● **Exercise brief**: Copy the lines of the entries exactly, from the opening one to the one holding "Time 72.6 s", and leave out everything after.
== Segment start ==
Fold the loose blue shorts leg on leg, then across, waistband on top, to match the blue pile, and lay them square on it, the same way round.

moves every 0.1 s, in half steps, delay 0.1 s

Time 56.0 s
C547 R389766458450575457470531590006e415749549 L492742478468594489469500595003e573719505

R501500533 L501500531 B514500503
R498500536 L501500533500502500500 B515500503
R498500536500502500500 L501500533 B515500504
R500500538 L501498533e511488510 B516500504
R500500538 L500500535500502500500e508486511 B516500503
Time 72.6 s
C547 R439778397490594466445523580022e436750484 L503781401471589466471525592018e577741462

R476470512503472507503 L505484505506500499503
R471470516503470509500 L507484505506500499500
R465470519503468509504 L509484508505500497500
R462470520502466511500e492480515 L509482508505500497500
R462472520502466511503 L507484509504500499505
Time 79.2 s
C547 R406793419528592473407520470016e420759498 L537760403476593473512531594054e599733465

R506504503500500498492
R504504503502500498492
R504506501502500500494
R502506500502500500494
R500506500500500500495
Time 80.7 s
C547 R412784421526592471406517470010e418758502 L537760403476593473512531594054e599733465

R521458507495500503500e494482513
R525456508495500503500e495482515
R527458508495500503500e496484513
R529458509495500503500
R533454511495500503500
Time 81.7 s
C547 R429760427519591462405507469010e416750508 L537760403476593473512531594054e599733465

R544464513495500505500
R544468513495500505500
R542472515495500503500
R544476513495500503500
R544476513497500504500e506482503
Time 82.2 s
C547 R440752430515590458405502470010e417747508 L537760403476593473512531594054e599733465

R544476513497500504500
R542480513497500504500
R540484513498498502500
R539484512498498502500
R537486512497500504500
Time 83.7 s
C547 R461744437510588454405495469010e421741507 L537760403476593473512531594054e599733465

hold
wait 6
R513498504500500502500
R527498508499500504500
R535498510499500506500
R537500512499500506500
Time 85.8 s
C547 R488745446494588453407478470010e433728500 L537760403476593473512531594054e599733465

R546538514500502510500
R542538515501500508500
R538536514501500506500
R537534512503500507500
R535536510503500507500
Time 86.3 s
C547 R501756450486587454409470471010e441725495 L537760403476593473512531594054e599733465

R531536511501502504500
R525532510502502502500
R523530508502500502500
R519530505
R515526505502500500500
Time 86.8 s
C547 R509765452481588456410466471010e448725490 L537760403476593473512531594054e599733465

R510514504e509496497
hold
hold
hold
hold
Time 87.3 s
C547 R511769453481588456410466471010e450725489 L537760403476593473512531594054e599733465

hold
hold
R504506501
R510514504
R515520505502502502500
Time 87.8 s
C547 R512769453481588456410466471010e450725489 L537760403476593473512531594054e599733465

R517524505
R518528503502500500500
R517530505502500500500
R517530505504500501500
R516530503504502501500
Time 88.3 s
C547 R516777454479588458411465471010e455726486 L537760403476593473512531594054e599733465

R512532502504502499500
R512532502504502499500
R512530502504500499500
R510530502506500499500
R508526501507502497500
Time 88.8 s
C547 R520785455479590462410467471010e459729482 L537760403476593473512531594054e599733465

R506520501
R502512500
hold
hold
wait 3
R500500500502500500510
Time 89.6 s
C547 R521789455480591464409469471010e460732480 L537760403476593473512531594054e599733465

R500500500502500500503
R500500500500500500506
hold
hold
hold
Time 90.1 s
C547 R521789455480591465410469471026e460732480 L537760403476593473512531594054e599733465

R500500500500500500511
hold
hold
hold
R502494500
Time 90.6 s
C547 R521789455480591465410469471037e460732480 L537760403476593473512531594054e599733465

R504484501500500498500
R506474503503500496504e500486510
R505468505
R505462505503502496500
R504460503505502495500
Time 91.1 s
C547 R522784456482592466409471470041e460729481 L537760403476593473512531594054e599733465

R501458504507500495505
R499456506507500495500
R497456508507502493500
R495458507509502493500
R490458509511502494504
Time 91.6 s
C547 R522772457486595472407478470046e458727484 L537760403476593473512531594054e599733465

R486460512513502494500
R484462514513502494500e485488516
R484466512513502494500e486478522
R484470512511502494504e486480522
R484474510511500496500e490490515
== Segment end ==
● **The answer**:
Fold the loose blue shorts leg on leg, then across, waistband on top, to match the blue pile, and lay them square on it, the same way round.

moves every 0.1 s, in half steps, delay 0.1 s

Time 56.0 s
C547 R389766458450575457470531590006e415749549 L492742478468594489469500595003e573719505

R501500533 L501500531 B514500503
R498500536 L501500533500502500500 B515500503
R498500536500502500500 L501500533 B515500504
R500500538 L501498533e511488510 B516500504
R500500538 L500500535500502500500e508486511 B516500503
Time 72.6 s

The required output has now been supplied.